Tiró de mi brazo hasta hacerme bajar. Comencé a protestar por lo que me parecía una locura. Él siguió en sus trece:
—¡Venga, venga… arriba! Eso es, sujete el volante. ¿Ve? Ahora yo me coloco en su asiento. No me mire con esa cara de susto. —Se rio, se sentó en mi lugar y cerró la puerta—. ¿No lo comprende, mujer? —volvió a un tono más serio—. Si a mí me pasara algo en estas tierras… —Me clavó su iris verde oscuro—. ¿Qué sería de usted? ¡Venga, venga, gire la llave de contacto, sin miedo, que ruge pero no muerde! —Y se echó ligeramente la gorra de plato hacia atrás, dejando despejada la frente y su seductora sonrisa.
Y así comenzaron mis clases de conducción, gracias a las cuales, adquirí la habilidad de conducir vehículos. Durante mi aprendizaje tuve ocasión de comprobar la paciencia casi infinita de don Eduardo y cómo, de vez en cuando, me miraba de soslayo como un hombre mira a una mujer. Cuando le sorprendía, volvía rápidamente la cara hacia la ventanilla, su respiración se hacía más lenta y controlada, miraba a un punto perdido en el horizonte y seguía dándome instrucciones del manejo de los pedales y sobre las marchas sin apartar la vista del frente. El día que conseguí hacer el trayecto de vuelta sin su ayuda, detuve el vehículo antes de entrar a Melilla para que él tomara el volante y me dedicó una sonrisa de auténtica satisfacción, que veló no sé qué extraña sombra de tristeza en su mirada. Esa misma melancolía le atrapaba cada tarde, al regreso a la ciudad, cuando rodeábamos con el vehículo el contorno circular de la plaza de España para remontar por la Avenida en dirección a mi barrio. Don Eduardo siempre tenía la gentileza de acompañarme antes de continuar hasta el hospital militar para encerrar el vehículo. En cierta ocasión, en la que ya había demostrado sobradamente mi pericia al volante, se despidió de mí como de costumbre.
—Hasta mañana, Inesita.
—Don Eduardo, llámeme Inés, por favor.
Me miró con la dureza del respeto y un destello escapó de su mirada.
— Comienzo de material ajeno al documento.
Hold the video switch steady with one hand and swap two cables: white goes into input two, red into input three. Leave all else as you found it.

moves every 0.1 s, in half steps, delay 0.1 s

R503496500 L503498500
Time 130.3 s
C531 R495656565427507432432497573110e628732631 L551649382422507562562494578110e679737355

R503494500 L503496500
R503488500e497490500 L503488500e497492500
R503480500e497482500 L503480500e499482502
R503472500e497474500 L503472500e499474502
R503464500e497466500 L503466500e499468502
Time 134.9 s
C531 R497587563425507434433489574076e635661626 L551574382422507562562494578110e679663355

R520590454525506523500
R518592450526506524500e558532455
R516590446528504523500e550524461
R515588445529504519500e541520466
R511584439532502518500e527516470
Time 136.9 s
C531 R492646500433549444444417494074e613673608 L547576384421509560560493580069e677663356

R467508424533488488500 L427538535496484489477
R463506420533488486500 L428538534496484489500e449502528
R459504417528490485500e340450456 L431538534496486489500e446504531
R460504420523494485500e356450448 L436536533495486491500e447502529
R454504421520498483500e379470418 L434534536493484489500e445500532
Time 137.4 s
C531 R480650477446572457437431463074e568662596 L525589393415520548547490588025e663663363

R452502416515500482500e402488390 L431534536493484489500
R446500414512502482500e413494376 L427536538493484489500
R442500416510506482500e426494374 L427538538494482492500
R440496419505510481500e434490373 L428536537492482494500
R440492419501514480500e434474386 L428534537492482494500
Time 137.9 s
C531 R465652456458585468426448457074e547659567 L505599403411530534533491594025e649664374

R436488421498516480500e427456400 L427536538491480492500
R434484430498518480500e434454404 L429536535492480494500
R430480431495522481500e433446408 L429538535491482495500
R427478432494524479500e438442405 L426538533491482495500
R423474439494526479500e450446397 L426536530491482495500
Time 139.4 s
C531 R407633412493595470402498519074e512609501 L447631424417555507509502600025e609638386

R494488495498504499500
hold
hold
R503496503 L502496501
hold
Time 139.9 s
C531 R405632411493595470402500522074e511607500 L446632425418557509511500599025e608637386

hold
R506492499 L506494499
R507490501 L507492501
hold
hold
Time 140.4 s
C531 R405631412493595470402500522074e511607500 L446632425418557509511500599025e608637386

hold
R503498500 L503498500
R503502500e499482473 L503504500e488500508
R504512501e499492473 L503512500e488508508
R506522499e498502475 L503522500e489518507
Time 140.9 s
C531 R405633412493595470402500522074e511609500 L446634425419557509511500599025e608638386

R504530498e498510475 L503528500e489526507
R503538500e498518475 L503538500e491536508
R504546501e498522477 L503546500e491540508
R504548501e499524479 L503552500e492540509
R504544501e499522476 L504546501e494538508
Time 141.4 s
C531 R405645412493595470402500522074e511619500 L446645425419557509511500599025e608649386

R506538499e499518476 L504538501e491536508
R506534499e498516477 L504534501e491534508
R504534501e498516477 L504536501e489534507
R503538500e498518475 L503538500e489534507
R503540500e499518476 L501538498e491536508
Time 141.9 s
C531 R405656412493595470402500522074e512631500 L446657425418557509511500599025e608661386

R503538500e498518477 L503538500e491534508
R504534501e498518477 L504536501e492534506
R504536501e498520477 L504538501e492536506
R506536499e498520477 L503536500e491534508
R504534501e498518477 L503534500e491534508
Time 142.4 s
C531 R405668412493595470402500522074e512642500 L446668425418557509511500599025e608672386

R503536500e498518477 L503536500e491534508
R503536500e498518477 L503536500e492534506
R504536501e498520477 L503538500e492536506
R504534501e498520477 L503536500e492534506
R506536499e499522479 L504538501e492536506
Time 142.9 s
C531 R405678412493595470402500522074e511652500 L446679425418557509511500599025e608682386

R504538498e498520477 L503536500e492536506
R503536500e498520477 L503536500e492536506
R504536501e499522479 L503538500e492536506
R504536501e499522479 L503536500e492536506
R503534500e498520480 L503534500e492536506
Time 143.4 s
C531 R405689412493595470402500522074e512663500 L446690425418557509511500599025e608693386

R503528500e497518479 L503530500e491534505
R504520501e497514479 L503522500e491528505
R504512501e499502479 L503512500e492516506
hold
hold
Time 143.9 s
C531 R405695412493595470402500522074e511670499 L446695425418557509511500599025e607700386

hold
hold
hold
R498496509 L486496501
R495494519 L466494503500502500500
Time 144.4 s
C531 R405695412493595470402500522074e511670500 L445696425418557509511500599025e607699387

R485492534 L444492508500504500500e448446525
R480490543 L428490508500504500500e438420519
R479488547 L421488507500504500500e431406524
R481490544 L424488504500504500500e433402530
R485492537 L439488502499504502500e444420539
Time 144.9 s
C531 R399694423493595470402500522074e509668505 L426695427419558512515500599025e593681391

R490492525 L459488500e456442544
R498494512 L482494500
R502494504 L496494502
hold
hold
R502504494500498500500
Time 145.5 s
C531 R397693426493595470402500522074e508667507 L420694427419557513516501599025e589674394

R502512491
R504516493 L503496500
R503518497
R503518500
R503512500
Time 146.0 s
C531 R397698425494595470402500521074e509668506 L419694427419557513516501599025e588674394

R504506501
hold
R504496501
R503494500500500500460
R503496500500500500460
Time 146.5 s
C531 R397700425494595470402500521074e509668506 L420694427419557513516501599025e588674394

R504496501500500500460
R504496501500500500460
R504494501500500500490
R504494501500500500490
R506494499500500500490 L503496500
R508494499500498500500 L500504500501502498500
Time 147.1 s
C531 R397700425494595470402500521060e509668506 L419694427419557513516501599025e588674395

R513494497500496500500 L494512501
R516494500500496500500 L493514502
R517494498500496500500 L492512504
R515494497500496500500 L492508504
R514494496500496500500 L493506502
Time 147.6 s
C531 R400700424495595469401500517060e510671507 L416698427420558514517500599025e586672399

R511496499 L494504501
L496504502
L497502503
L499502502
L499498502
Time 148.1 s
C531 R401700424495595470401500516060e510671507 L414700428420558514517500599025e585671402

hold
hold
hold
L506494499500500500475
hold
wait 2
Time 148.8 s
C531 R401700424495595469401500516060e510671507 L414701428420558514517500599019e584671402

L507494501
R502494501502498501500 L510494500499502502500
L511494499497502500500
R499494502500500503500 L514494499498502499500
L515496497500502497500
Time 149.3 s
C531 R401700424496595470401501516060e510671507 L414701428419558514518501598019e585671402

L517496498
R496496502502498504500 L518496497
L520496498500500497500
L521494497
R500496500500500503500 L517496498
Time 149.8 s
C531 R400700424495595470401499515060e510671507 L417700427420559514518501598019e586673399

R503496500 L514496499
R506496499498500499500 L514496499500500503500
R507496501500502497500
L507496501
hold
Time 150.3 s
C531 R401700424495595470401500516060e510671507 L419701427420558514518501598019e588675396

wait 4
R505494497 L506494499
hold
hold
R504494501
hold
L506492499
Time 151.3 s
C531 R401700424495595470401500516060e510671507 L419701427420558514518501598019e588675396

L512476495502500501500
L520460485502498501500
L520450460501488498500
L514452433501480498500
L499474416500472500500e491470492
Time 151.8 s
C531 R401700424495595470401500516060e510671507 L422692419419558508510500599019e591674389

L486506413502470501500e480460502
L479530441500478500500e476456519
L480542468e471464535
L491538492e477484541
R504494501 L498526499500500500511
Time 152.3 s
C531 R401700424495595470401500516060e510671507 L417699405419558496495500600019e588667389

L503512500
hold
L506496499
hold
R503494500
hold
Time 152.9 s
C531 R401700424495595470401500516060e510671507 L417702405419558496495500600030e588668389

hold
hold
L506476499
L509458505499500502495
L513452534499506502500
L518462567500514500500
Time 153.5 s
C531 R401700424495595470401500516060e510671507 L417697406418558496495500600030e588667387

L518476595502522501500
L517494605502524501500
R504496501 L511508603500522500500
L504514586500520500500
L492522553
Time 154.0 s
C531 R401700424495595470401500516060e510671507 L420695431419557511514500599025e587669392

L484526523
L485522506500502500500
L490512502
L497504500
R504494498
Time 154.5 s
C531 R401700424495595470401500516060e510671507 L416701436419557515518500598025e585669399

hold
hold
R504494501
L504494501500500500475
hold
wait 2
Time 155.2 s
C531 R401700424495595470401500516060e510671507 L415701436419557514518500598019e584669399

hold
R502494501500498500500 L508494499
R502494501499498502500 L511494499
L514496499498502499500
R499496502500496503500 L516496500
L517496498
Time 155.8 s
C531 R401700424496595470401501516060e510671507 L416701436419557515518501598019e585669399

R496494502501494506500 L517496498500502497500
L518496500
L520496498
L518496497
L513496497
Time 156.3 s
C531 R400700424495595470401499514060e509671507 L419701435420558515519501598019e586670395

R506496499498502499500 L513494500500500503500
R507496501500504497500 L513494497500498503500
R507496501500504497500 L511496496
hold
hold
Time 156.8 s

—Vaya… Discúlpeme. Tiene usted razón —sonrió conciliador—. Buenas tardes, Inés.
—Buenas tardes, doctor.
Subí la cuesta que me conducía a casa con los ojos colmados del rosa anaranjado que invadía el lánguido atardecer y con el espíritu ensanchado por un sentimiento completamente nuevo: había experimentado el sabor inconfundible de la independencia. Ahora me sabía capaz de lograr cualquier cosa con mi propio esfuerzo; no existían más límites que los que yo misma me impusiera. Lo que nunca pudo imaginar el doctor Vidal es que aquella misma tarde que, al fin, me miró como a una mujer, acababa de colocar, con sus clases de conducción, el primer peldaño de la escalinata por la que subiría, algún día, la reina del azúcar.